Es ist trotzdem angeraten für die Einreise und besonders die Ausreise mehr Zeit einzuplanen, als an vielen anderen Flughäfen. Die umfangreichen Sicherheitsüberprüfungen erfordern das.
Die Stadt hat auf alle Fälle eine zweite Chance verdient, spätestens in fünf Jahren, wahrscheinlich aber eher früher und dann auch länger.
Magst du dir meine Pins von Tel Aviv merken?


Gabi
Januar 4, 2019Hallo Claudi
ich habe Deinen Beitrag ganz interessiert gelesen. Ich dachte auch warum nach Tel Aviv ? Alles klar jetzt. Ob sich das noch ändern wird mit den Häusern? Schwer zu sagen – wir haben ja auch ein Beispiel in Österreich, allerding im Kleinformat Bad Gastein , dabei wäre das ein Kleinod – Spekulationshäuser, die verfallen, das tut weh. Ich lesen Deine Reiseberichte sehr gerne – bist ganz schön fleißig gewesen! Vielleicht sehen wir uns auf einer Bloggerkonferenz 2019 ! Liebe Grüße Gabi
Claudia Braunstein
Januar 4, 2019Hallo Gabi, schön von dir zu lesen. Wir sehen uns mit großer Sicherheit auf der ABC. Ja du hast vollkommen Recht, in Gastein ist das sehr ähnlich. Man kann nur da und dort hoffen, dass sich das schnell ändert. Liebe Grüße aus Salzburg, Claudia
Lena
Januar 4, 2019Hallo Claudia
Tel-Aviv kenne ich sehr gut von mehreren Kurztrips und ich muss sagen gerade dieser etwas verwahrloste Zustand macht für mich den Charme der Stadt aus.

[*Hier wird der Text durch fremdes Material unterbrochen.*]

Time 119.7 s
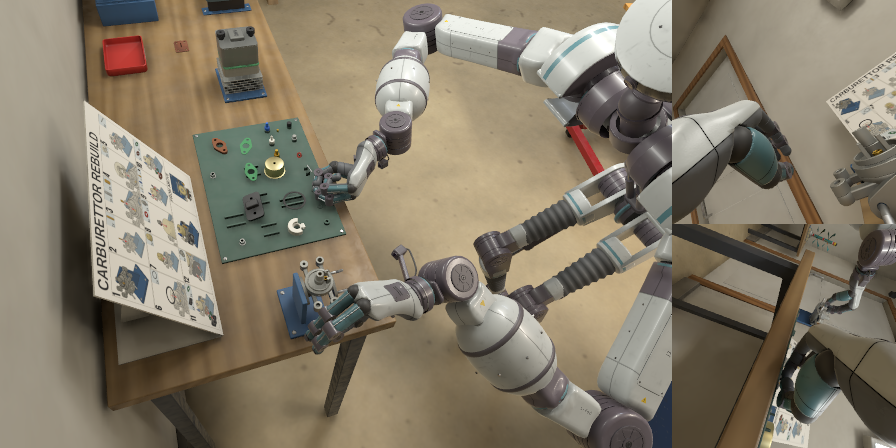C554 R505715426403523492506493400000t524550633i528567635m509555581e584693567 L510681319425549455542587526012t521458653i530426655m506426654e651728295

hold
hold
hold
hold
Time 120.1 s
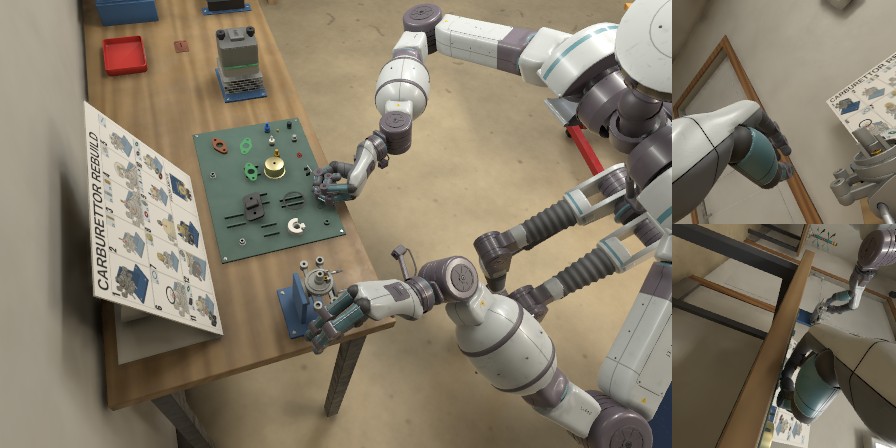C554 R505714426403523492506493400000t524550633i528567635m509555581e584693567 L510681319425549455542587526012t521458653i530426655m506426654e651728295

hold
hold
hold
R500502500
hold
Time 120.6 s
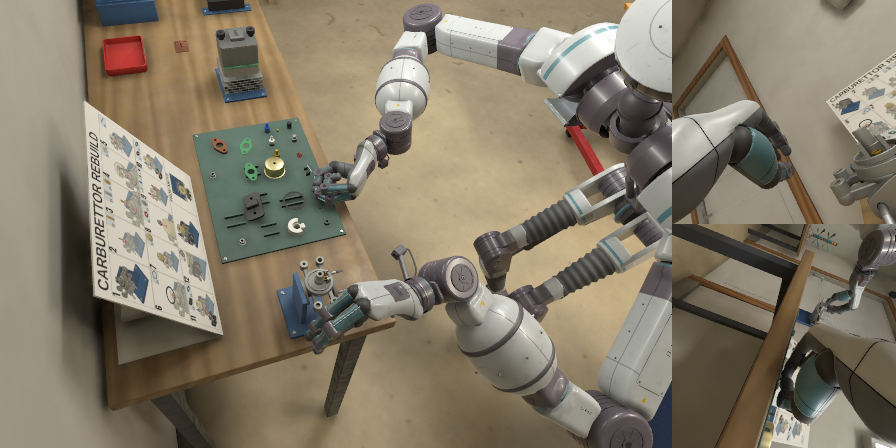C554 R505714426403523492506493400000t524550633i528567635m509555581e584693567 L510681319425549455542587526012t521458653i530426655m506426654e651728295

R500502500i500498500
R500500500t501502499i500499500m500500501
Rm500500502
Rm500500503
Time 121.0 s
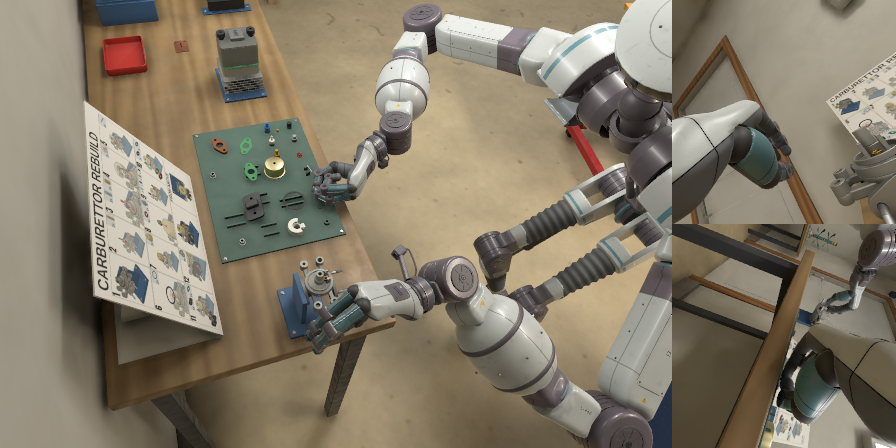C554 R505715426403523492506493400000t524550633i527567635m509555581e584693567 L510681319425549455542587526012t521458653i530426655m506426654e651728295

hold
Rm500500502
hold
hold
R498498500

Du hast den Charakter mit deinen Fotos sehr gekonnt eingefangen. Kompliment.
Und ich hoffe bei nächster Gelegenheit wirst du mehr entdecken, dass dich anspricht. Du solltest auch nach Haiffa reisen!
Beste Grüsse
Lena
Claudia Braunstein
Januar 5, 2019Hallo Lena, so verschieden sind die Geschmäcker. Mich hat der Zustand der Bauhaus Häuser eher traurig gestimmt, hier geht wertvolle Bausubstanz zu Grunde, ich finde das echt schade. Liebe Grüße, Claudia
Judith
Januar 5, 2019Dear Claudia,
Isn’t that nice that the one Austrian blogger that I follow has just visited my country? I can identify with your impressions of Tel Aviv. I am not in love with The city either. I hope that during your next visit to Israel you’ll give a chance to my hometown Haifa. As for myself, we travel a lot to Austria, and have just returned from my husband 70th birthday trip to Vienna and lake Pörtchach. No bad impressions.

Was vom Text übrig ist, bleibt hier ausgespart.